その須藤先生のご発表は、10Gbpsを超えて25Gbps位の銅配線をターゲットに開発が進められている高速伝送の将来に触れつつ、歴史を振り返る内容だった。100MHz位から分布定数線路の検討をし始めたのが1960年代、IBM当たりが中心だった。CADと解析ツールの連携が出始めたのは1980年代末頃、この年代には「Signal Integrity」という言葉が使われ始めていたのだそう。その後、電磁界特性が顕著になり、より高度な設計手法が求められるようになった。「Power Integrity」いわれてまだ日が浅いが、同時スイッチングノイズの問題は古くから言われていた。この言葉自体は誰がいつ使い始めたか定かではないそう。エンゲン、スワミナサン先生あたりかと個人的には思う。Sunのノバック氏は「PDN Design」とは言ってたが「PI」は言ってなかったと思う。

24B2-2 信号線に雷サージ対策部品を実装する場合の平衡度改善手法 (三菱電機 本橋さん)

この発表と、あと岡山大学からの発表、複数の発表で出てきた「平衡度」。まだなじみのないキーワードだが、不要輻射の低減に役立つ概念だ。要はコモンモード成分の発生を抑えることが肝要なので、平衡度はScd21すなわち入力したディファレンシャル(ノーマルモード)成分がコモンモードに変換されて出力される割合を見て評価できる。
この発表内容は、構造的に発生する非対称性を付加容量(キャパシタンス)で補償するテクニックを提案していた。

24B3-4 複数クロック動作時における高調波ノイズ源識別手法の検討 (都立産業技術センター 佐野さん)
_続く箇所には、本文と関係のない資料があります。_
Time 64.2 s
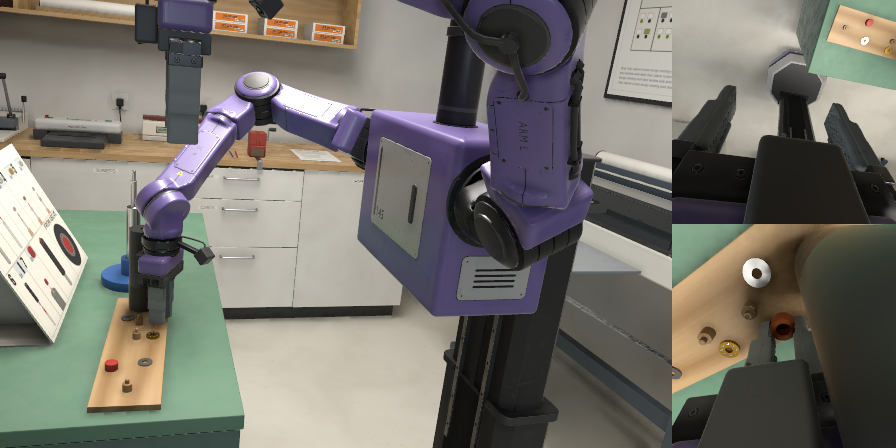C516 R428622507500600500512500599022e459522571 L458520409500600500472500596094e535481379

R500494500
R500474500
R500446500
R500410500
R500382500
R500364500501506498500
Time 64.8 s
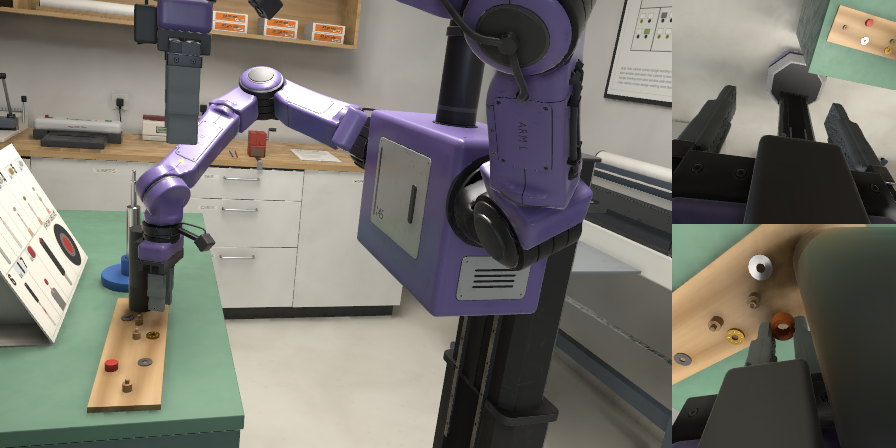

同じ周波数のクロックを複数使っていると、どのクロックに不要輻射の原因があるのか判別しなければならないケースは多々ある。個々のクロック周波数を僅かに変えて識別しようという試み。
最初、クロック源の周波数を設定などで変えてしまえば良いのでは?と単純に考えていたのだが、この研究では同じクロックドライバーのピンから出て分岐した後のクロックも想定している。分岐後のダンピング抵抗があるのが前提だが、そこに識別用のクロックを注入する。分岐先が互いに同期している場合を考慮して、原周波数+1%を一定時間注入し、位相ずれが大きくなる前に原周波数に戻す、ということを外部で行っている点が新しい(それを気にしなくて良いならば単にシグナルジェネレーターを使えば良いだけ)。

24B3-5 プリント基板からのEMI発生機構に関する遠方界および近傍磁界測定に基づく考察 (岡山大 石田さん)
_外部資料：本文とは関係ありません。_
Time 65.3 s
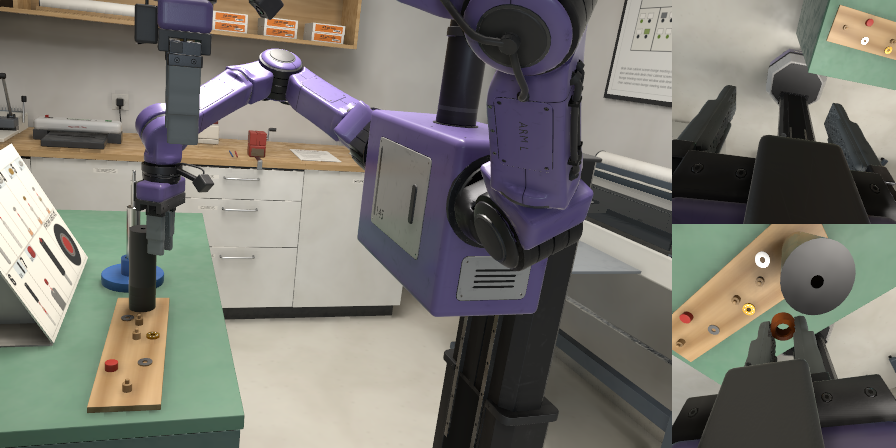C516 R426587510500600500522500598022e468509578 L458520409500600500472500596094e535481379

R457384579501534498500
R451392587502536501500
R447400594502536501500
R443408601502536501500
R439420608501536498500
遠方界のEMI測定と近傍磁界測定結果から、EMIの3大要素である、ノイズ源・伝搬経路・アンテナを特定しようという内容。基本に立ち返ったテーマではあるが、それができれば苦労はしないという位、難しい内容でもある。
さて、発表では奇数倍高調波が出ていれば信号線、偶数倍高調波が出ていれば電源からの放射だと当たり前のように結論付けていたが、実際にはそう単純ではない。信号線だけの発信でも、デューティー比が50%じゃなかったり波形が非対称だったり、クロックではない0/1の比率が1:1でない場合は偶数倍の成分も出るので厄介なのだ。

超高速伝送の話題が無かったのは何とも寂しい限り。